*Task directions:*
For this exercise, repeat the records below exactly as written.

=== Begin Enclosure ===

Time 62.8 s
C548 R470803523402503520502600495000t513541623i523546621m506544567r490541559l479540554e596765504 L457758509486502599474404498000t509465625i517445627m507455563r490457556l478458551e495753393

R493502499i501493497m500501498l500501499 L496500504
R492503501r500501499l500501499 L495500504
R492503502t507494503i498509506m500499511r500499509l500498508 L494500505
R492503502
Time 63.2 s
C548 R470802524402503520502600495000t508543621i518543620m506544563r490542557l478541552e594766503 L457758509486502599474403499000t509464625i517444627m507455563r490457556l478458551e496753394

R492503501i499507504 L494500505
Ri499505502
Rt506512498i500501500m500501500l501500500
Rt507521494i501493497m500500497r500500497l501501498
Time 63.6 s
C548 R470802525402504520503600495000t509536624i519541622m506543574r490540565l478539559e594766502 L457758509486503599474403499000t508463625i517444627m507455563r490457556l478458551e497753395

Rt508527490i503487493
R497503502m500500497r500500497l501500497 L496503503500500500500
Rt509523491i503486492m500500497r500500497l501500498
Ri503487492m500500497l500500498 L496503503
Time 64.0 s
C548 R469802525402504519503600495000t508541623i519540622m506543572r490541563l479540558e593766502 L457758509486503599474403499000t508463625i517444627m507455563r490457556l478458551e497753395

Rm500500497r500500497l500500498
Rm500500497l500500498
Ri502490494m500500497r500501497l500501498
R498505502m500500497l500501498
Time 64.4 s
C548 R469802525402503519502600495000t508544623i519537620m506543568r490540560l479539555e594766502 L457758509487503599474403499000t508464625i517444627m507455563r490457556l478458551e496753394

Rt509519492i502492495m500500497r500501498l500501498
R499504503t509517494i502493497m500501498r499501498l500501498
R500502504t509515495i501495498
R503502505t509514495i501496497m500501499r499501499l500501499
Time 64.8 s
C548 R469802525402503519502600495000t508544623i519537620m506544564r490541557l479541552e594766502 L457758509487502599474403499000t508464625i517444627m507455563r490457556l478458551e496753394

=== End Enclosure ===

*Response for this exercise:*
Time 62.8 s
C548 R470803523402503520502600495000t513541623i523546621m506544567r490541559l479540554e596765504 L457758509486502599474404498000t509465625i517445627m507455563r490457556l478458551e495753393

R493502499i501493497m500501498l500501499 L496500504
R492503501r500501499l500501499 L495500504
R492503502t507494503i498509506m500499511r500499509l500498508 L494500505
R492503502
Time 63.2 s
C548 R470802524402503520502600495000t508543621i518543620m506544563r490542557l478541552e594766503 L457758509486502599474403499000t509464625i517444627m507455563r490457556l478458551e496753394

R492503501i499507504 L494500505
Ri499505502
Rt506512498i500501500m500501500l501500500
Rt507521494i501493497m500500497r500500497l501501498
Time 63.6 s
C548 R470802525402504520503600495000t509536624i519541622m506543574r490540565l478539559e594766502 L457758509486503599474403499000t508463625i517444627m507455563r490457556l478458551e497753395

Rt508527490i503487493
R497503502m500500497r500500497l501500497 L496503503500500500500
Rt509523491i503486492m500500497r500500497l501500498
Ri503487492m500500497l500500498 L496503503
Time 64.0 s
C548 R469802525402504519503600495000t508541623i519540622m506543572r490541563l479540558e593766502 L457758509486503599474403499000t508463625i517444627m507455563r490457556l478458551e497753395

Rm500500497r500500497l500500498
Rm500500497l500500498
Ri502490494m500500497r500501497l500501498
R498505502m500500497l500501498
Time 64.4 s
C548 R469802525402503519502600495000t508544623i519537620m506543568r490540560l479539555e594766502 L457758509487503599474403499000t508464625i517444627m507455563r490457556l478458551e496753394

Rt509519492i502492495m500500497r500501498l500501498
R499504503t509517494i502493497m500501498r499501498l500501498
R500502504t509515495i501495498
R503502505t509514495i501496497m500501499r499501499l500501499
Time 64.8 s
C548 R469802525402503519502600495000t508544623i519537620m506544564r490541557l479541552e594766502 L457758509487502599474403499000t508464625i517444627m507455563r490457556l478458551e496753394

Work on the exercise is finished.